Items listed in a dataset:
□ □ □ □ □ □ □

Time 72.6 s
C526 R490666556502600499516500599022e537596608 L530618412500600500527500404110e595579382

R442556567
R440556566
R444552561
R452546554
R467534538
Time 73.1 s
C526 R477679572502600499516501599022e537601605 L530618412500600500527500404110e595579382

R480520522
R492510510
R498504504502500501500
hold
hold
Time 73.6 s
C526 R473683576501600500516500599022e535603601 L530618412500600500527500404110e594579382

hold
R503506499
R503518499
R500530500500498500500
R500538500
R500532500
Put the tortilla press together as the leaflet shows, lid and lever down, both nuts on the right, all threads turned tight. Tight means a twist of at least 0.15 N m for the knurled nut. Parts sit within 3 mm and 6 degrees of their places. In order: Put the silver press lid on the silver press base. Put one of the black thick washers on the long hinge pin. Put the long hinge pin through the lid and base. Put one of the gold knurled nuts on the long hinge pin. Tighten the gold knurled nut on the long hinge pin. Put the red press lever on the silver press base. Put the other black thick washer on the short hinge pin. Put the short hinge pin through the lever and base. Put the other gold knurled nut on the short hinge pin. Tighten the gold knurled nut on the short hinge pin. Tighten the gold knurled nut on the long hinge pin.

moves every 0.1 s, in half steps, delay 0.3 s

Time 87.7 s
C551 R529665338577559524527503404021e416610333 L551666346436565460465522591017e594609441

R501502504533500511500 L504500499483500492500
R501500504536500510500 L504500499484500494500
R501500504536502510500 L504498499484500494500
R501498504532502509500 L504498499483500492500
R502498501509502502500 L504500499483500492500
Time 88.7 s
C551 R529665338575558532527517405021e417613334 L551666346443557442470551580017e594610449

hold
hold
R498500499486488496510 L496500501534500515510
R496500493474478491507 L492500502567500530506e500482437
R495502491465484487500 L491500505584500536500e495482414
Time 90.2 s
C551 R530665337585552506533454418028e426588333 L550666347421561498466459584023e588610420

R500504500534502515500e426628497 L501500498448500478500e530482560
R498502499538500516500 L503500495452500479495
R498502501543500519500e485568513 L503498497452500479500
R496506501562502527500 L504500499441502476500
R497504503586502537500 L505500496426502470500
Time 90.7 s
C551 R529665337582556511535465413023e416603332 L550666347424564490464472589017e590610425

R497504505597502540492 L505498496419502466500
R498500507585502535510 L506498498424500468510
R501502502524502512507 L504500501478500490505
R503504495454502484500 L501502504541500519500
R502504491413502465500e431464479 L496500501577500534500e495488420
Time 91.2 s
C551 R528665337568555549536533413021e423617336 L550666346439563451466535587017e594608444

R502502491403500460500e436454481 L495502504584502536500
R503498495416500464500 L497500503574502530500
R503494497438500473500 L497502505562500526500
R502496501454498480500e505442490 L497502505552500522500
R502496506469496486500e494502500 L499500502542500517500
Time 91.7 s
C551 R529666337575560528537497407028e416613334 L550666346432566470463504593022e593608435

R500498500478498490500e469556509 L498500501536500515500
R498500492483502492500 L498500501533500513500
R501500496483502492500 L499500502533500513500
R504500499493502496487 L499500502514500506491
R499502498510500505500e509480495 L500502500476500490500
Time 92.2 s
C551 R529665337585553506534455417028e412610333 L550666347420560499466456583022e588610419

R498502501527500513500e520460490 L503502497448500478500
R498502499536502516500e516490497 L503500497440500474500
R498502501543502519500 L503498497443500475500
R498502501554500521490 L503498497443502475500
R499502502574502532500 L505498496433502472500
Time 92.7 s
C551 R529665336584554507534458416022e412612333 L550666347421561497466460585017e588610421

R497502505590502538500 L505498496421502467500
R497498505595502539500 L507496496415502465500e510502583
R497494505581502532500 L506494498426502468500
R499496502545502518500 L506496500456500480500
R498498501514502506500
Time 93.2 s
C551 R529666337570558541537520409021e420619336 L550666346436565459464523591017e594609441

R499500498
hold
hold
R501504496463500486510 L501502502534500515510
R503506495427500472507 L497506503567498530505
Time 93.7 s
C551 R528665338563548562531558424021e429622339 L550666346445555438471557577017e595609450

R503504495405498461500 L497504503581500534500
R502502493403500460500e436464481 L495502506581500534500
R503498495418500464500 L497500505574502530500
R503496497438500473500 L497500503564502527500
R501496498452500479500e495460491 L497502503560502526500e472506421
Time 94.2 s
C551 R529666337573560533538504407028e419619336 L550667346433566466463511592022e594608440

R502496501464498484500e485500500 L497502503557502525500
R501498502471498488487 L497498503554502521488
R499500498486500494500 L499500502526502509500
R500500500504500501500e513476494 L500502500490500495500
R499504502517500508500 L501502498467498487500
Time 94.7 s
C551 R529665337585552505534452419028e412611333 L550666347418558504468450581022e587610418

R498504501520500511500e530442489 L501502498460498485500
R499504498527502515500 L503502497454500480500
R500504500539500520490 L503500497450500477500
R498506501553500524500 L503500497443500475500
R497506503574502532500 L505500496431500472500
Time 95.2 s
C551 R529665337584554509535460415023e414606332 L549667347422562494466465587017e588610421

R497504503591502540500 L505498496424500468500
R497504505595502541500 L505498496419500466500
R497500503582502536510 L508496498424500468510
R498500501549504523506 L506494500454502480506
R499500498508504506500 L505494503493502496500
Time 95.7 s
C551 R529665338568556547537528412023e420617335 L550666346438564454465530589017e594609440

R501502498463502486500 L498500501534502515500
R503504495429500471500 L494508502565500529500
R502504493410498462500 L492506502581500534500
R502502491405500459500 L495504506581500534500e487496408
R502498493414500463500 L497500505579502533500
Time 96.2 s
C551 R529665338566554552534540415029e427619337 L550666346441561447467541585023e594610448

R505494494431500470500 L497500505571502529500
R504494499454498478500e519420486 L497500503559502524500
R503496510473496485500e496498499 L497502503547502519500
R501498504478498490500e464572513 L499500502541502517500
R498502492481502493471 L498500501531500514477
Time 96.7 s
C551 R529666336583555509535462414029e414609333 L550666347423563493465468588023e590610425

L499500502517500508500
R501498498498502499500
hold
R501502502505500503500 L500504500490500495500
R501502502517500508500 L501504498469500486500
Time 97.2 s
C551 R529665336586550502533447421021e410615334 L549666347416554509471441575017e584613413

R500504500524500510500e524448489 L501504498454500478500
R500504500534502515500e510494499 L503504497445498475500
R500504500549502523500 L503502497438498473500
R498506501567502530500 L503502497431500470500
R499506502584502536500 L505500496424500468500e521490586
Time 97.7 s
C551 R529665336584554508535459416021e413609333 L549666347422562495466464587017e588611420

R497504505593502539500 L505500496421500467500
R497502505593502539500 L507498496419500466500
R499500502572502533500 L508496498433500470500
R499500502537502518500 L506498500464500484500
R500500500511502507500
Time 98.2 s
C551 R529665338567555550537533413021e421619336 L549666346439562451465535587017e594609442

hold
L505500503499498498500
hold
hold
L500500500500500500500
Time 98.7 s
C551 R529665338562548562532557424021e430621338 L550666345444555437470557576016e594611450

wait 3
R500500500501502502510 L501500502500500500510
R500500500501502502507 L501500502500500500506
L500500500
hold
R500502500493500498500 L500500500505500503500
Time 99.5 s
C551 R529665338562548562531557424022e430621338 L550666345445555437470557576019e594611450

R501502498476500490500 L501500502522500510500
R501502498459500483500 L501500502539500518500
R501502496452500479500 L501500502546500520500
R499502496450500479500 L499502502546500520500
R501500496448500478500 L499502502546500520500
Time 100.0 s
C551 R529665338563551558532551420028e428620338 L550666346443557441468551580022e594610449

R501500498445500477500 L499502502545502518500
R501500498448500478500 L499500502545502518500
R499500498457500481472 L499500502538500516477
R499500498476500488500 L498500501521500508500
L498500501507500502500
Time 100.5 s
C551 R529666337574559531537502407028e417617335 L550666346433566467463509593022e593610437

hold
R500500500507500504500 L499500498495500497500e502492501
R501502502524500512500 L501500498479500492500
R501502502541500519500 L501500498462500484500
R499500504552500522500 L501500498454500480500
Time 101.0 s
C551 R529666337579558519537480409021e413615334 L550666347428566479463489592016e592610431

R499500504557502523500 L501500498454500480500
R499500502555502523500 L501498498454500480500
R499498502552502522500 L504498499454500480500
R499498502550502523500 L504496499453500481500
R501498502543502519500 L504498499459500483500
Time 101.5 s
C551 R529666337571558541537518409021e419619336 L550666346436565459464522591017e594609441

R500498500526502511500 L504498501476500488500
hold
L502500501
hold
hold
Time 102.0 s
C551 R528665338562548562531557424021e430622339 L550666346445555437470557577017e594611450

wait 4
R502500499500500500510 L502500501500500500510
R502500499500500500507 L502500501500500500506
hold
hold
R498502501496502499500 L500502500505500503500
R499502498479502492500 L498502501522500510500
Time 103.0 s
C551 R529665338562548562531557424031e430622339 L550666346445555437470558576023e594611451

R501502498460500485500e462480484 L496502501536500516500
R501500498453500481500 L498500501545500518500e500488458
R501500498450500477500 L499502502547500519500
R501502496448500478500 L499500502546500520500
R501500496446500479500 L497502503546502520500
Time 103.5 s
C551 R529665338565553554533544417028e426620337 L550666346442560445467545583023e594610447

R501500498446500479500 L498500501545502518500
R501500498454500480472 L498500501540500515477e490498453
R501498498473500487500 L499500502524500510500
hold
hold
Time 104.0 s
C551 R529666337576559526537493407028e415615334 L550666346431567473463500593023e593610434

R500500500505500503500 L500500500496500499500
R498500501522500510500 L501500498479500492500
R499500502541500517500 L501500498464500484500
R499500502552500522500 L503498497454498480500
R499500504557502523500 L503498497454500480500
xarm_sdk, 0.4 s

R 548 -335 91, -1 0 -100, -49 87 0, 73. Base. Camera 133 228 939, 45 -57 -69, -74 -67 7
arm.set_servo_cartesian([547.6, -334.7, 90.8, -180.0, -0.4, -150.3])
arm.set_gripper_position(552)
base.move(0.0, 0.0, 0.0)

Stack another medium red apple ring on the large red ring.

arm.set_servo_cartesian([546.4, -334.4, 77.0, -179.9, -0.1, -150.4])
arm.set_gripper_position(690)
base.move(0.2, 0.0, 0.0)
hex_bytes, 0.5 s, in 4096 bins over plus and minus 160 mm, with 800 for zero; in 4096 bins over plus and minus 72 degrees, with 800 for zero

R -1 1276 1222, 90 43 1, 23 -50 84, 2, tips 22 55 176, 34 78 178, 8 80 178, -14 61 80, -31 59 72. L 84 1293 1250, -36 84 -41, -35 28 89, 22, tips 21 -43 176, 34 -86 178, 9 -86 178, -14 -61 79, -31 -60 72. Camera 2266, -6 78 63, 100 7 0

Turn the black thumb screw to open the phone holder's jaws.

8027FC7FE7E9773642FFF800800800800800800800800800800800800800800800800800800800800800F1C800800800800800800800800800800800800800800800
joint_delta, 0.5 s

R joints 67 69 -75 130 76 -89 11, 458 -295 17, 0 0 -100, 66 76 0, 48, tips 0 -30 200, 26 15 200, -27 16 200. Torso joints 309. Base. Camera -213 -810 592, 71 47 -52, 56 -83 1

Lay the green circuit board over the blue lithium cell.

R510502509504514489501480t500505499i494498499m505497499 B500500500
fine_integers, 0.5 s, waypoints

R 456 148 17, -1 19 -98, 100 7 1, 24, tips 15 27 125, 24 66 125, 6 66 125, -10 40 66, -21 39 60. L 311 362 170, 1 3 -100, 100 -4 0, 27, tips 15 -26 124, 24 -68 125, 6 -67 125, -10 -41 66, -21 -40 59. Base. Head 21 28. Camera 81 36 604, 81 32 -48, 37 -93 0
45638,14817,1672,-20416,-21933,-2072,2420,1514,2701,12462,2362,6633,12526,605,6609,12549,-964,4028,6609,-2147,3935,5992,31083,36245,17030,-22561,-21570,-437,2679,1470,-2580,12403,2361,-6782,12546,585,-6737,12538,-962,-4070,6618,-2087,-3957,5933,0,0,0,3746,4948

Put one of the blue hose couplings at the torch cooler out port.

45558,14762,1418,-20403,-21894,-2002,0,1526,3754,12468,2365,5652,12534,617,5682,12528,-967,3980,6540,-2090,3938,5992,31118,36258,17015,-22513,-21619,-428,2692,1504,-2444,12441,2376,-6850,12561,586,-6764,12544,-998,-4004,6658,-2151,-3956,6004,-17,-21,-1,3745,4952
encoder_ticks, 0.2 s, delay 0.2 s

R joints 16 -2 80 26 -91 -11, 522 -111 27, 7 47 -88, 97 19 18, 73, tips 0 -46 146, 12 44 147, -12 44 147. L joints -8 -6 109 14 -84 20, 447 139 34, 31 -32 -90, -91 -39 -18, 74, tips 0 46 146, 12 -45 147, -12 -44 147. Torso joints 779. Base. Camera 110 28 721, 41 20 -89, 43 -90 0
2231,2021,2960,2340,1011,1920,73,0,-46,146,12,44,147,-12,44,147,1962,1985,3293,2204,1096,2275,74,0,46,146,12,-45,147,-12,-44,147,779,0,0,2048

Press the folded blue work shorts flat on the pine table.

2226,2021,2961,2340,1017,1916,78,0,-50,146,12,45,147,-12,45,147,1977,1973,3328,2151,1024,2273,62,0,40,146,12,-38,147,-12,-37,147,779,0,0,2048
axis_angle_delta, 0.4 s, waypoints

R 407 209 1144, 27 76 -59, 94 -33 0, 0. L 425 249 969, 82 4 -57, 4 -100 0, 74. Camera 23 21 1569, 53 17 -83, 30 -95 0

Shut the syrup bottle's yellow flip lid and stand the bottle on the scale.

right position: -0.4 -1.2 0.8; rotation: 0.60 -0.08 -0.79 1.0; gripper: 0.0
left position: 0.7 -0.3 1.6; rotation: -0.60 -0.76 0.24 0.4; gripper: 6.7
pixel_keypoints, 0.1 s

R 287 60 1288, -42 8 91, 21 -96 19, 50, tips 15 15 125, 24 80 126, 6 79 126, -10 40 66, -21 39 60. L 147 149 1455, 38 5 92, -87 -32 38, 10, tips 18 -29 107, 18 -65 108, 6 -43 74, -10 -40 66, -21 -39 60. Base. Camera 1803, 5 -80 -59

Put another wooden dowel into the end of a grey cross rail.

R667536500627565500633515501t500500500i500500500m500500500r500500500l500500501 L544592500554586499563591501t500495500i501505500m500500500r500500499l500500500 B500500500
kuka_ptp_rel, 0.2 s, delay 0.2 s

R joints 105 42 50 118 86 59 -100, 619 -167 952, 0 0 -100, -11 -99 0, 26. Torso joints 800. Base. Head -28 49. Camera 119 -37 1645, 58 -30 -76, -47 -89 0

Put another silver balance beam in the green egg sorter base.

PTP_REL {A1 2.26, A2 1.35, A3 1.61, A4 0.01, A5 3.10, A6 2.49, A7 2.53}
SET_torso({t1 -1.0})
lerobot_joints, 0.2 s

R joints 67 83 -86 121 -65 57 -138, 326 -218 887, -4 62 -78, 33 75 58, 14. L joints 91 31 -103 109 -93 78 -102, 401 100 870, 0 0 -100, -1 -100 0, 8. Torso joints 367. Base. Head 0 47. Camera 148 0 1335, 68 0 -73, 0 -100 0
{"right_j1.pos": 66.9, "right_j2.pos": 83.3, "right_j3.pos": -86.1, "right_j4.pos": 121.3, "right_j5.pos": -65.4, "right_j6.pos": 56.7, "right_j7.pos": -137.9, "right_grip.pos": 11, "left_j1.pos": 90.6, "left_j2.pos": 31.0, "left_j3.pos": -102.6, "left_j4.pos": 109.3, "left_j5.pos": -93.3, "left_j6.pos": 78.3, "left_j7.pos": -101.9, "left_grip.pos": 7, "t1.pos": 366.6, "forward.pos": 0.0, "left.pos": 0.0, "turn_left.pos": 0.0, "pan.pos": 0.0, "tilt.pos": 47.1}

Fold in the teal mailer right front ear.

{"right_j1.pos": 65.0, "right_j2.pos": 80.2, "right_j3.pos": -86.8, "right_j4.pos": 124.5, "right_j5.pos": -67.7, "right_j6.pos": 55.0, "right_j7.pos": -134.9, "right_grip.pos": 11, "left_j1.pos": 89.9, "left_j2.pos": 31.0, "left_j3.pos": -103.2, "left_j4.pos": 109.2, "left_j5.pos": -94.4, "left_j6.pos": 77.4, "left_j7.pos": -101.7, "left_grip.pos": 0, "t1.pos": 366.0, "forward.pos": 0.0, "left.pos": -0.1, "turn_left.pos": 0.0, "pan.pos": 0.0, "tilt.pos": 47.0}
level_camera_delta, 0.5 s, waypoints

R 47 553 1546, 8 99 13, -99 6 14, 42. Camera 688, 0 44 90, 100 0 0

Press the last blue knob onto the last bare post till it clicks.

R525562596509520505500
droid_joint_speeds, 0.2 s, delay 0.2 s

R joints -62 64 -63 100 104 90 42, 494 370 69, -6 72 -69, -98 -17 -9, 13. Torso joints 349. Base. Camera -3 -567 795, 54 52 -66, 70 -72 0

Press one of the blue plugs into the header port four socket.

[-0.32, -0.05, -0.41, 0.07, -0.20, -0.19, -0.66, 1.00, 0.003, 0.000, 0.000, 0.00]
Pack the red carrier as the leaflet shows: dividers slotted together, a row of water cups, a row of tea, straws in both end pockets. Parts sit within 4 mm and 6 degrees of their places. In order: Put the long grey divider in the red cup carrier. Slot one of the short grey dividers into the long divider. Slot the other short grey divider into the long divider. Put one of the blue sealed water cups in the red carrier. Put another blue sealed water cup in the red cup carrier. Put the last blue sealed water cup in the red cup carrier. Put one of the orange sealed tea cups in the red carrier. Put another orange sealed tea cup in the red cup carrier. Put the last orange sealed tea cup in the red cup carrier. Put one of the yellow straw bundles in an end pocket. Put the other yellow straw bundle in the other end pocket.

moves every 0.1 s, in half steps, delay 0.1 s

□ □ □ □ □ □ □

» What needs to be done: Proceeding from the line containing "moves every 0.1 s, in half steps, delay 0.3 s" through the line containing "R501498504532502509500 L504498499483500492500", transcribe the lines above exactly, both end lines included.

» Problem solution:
moves every 0.1 s, in half steps, delay 0.3 s

Time 87.7 s
C551 R529665338577559524527503404021e416610333 L551666346436565460465522591017e594609441

R501502504533500511500 L504500499483500492500
R501500504536500510500 L504500499484500494500
R501500504536502510500 L504498499484500494500
R501498504532502509500 L504498499483500492500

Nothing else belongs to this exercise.